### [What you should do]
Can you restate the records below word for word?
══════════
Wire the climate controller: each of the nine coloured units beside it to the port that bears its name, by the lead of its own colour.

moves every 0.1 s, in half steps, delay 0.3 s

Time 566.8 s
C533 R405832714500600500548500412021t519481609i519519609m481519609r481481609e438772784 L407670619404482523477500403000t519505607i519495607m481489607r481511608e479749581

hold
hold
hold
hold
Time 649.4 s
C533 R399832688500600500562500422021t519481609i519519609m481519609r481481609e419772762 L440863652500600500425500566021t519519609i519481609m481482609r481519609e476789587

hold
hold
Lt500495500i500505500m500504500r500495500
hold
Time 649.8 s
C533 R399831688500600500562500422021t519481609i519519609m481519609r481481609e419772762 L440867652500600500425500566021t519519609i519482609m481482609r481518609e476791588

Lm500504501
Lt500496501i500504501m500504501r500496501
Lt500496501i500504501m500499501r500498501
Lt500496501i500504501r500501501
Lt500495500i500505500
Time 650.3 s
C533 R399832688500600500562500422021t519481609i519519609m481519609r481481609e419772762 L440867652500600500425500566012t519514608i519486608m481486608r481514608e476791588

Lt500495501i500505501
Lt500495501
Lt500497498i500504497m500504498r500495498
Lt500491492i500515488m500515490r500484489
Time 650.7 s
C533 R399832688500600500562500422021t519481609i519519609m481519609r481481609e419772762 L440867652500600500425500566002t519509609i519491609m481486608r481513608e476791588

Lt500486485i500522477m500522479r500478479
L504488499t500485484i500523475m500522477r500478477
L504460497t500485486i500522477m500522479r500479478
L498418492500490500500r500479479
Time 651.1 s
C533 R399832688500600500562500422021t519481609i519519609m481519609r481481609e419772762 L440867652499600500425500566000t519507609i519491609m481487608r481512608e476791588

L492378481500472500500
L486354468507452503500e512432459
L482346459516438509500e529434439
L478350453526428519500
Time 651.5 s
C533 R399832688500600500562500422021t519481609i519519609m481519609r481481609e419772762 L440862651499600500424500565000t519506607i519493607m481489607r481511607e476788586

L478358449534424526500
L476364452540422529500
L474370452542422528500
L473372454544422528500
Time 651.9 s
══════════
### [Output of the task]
Wire the climate controller: each of the nine coloured units beside it to the port that bears its name, by the lead of its own colour.

moves every 0.1 s, in half steps, delay 0.3 s

Time 566.8 s
C533 R405832714500600500548500412021t519481609i519519609m481519609r481481609e438772784 L407670619404482523477500403000t519505607i519495607m481489607r481511608e479749581

hold
hold
hold
hold
Time 649.4 s
C533 R399832688500600500562500422021t519481609i519519609m481519609r481481609e419772762 L440863652500600500425500566021t519519609i519481609m481482609r481519609e476789587

hold
hold
Lt500495500i500505500m500504500r500495500
hold
Time 649.8 s
C533 R399831688500600500562500422021t519481609i519519609m481519609r481481609e419772762 L440867652500600500425500566021t519519609i519482609m481482609r481518609e476791588

Lm500504501
Lt500496501i500504501m500504501r500496501
Lt500496501i500504501m500499501r500498501
Lt500496501i500504501r500501501
Lt500495500i500505500
Time 650.3 s
C533 R399832688500600500562500422021t519481609i519519609m481519609r481481609e419772762 L440867652500600500425500566012t519514608i519486608m481486608r481514608e476791588

Lt500495501i500505501
Lt500495501
Lt500497498i500504497m500504498r500495498
Lt500491492i500515488m500515490r500484489
Time 650.7 s
C533 R399832688500600500562500422021t519481609i519519609m481519609r481481609e419772762 L440867652500600500425500566002t519509609i519491609m481486608r481513608e476791588

Lt500486485i500522477m500522479r500478479
L504488499t500485484i500523475m500522477r500478477
L504460497t500485486i500522477m500522479r500479478
L498418492500490500500r500479479
Time 651.1 s
C533 R399832688500600500562500422021t519481609i519519609m481519609r481481609e419772762 L440867652499600500425500566000t519507609i519491609m481487608r481512608e476791588

L492378481500472500500
L486354468507452503500e512432459
L482346459516438509500e529434439
L478350453526428519500
Time 651.5 s
C533 R399832688500600500562500422021t519481609i519519609m481519609r481481609e419772762 L440862651499600500424500565000t519506607i519493607m481489607r481511607e476788586

L478358449534424526500
L476364452540422529500
L474370452542422528500
L473372454544422528500
Time 651.9 s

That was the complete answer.